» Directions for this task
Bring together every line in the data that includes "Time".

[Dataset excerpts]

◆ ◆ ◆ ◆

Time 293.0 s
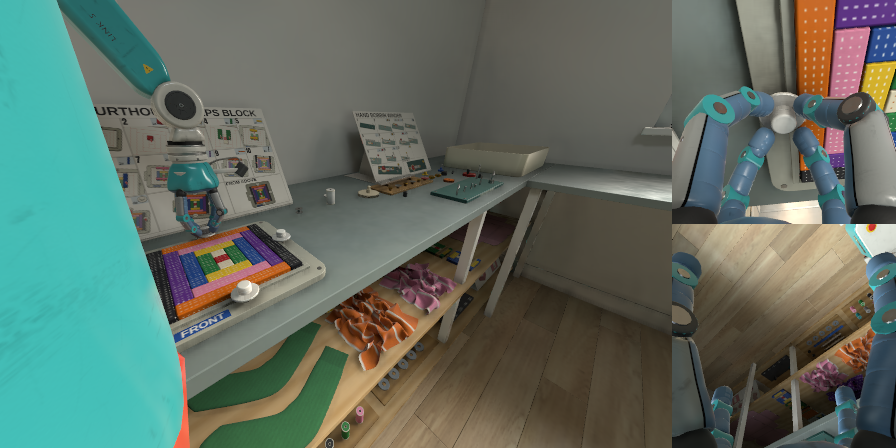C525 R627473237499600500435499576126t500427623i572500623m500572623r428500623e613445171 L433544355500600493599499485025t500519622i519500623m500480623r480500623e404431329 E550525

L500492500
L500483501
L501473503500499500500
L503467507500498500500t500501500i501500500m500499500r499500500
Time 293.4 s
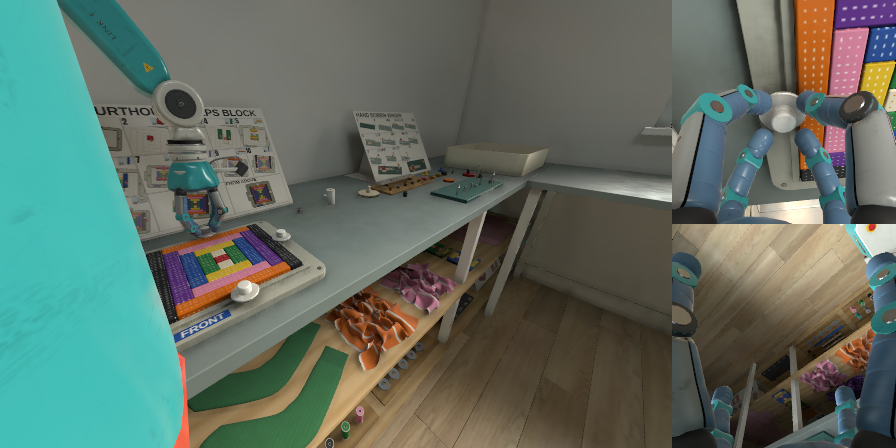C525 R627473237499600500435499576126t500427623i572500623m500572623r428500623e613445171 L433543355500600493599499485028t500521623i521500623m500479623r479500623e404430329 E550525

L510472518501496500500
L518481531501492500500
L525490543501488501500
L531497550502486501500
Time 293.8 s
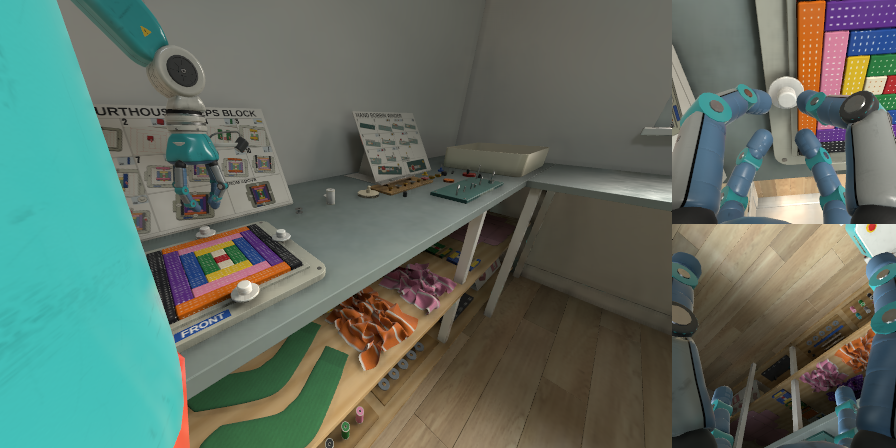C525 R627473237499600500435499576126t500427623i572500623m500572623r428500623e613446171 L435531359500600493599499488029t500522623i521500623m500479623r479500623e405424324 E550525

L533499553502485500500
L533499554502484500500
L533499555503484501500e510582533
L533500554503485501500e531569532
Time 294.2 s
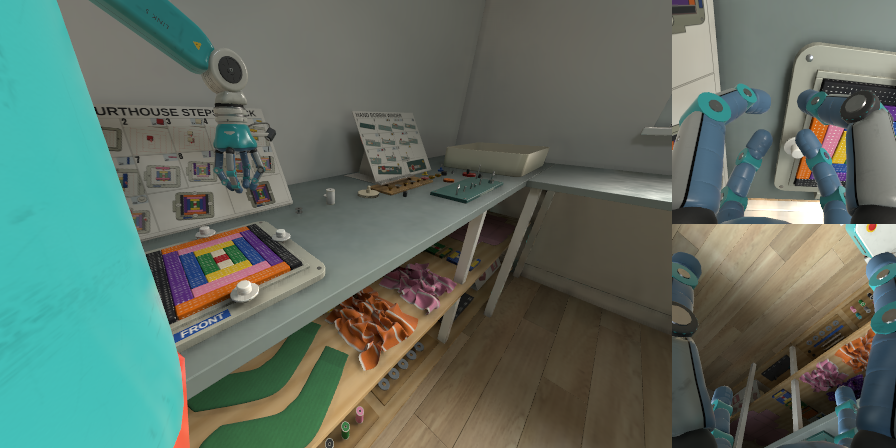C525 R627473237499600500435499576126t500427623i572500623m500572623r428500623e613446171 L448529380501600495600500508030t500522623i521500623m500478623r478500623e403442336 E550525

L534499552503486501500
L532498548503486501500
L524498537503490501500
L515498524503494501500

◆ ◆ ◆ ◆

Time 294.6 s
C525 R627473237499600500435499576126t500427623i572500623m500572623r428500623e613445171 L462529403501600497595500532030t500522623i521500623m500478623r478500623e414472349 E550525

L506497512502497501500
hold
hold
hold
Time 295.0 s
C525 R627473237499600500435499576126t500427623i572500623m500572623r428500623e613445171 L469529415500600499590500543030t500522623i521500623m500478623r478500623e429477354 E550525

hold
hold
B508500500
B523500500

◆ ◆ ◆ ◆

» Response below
Time 293.0 s
Time 293.4 s
Time 293.8 s
Time 294.2 s
Time 294.6 s
Time 295.0 s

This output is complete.